Anti-Semitism is not peculiar to Russia; it is to be found in other countries as well. But there it exists as an emotion and a state of mind, not as a system of legislative definitions. The time has long since passed when the legislatures of the world failed to guarantee the elementary civil rights of the Jews. Roumania alone constitutes a peculiar exception. But, as a rule, in all civilised States the law guarantees Jewish rights, and religious and racial differences do not create legal disabilities. Nevertheless, if anti-Semitism is still in existence in the Western countries, the aims it pursues there are political. It continues to be the weapon of political reaction. And its objective, at its extreme, is by no means like the grandiose programme of utter destruction of the Jews which is pursued by the "truly-Russian" theoreticians of our reaction.
Consequently, the Jewish question in Russia means, above all, the legal disabilities of the individual Jews that result from the discriminations made against them as a religious and national entity. It is only one aspect of our general inequality and of our lack of civil freedom. The problem of Jewish equal rights in Russia is the problem of the equal rights of all our citizens in general. That is why the anti-Semitical parties in Russia have a larger political significance and importance than the anti-Semitical parties of the West. In our country they almost coincide with anti-constitutional parties, in general, and anti-Semitism is the banner of the old régime, of which we still struggle in vain to rid ourselves. This accounts for the fact that the Jewish question occupies such a prominent place in Russian social and political life. Here the struggle for general rights coincides with the struggle for national rights. That is why the Jewish problem has come to occupy the centre of our political stage.

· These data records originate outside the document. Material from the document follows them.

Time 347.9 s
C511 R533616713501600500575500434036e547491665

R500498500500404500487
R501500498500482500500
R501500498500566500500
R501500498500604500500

I must add that Russian anti-Semitism, as defined above, is a comparatively new phenomenon, in fact, it may be asserted that it is a phenomenon of most recent origin. However ancient may be the instincts on which our anti-Semites try to play, anti-Semitism itself as a political motto, as a movement with a party platform and definite aims, is a new means of political struggle, invented and applied only in late years. Of course, in the past there can be found manifestations—very crude and coarse—of what might be termed "zoological" anti-Semitism. In 1563, Ivan the Terrible conquered Polotzk, and for the first time the Russian Government was confronted by the fact of the existence of the Jewish nationality. The Czar's advisers were somewhat perplexed and asked him what to do with these newly acquired subjects. Ivan the Terrible answered unhesitatingly: "Baptise them or drown them in the river."
They were drowned. And the old Russian "zoological" nationalism was satisfied by this primitive solution of the problem. But the political wisdom of Czar Ivan's times has long since become obsolete.
A century later Russian statehood for the second time ran across the Jewish problem when Smolensk was taken by Czar Alexyey Mikhaylovich the Debonnaire, also an old Russian nationalist who was not conscious of his nationalism. He could not make up his mind to settle it by simply destroying the object which perplexed Russia's political mind. After due deliberation, he decided to have the Jews deported. This was a somewhat milder measure. Another century passed, and Russia conquered the vast and rich territory which is included in the so-called "Pale of Settlement." This portion of Russia was peopled with many millions of Jews. It was not possible any longer to do away with this large population by either drowning it in a river, or even—as many are still planning in all earnestness—by deportation. Thus, the Russian state, in the person of Empress Catherine II, for the first time found itself forced to face the Jewish question in a form which did not allow of simply waving it aside. How then did the enlightened Empress settle it? Well, she simply did not put the question. Her decision was nearly this: The Jews have lived there—let them stay there; they had certain rights relating to their faith and property—let them enjoy these rights in the future. The Interpretation of the Senate even more strongly emphasised this thought. Here is the gist of this Interpretation: "Since the Imperial Ukase has placed the Jews in a legal status of equality with the rest of the population, the rule established by her Majesty should, therefore, be followed in application to each particular case. Every one should enjoy his rights and acquisitions according to his condition and calling without distinction of faith and nationality."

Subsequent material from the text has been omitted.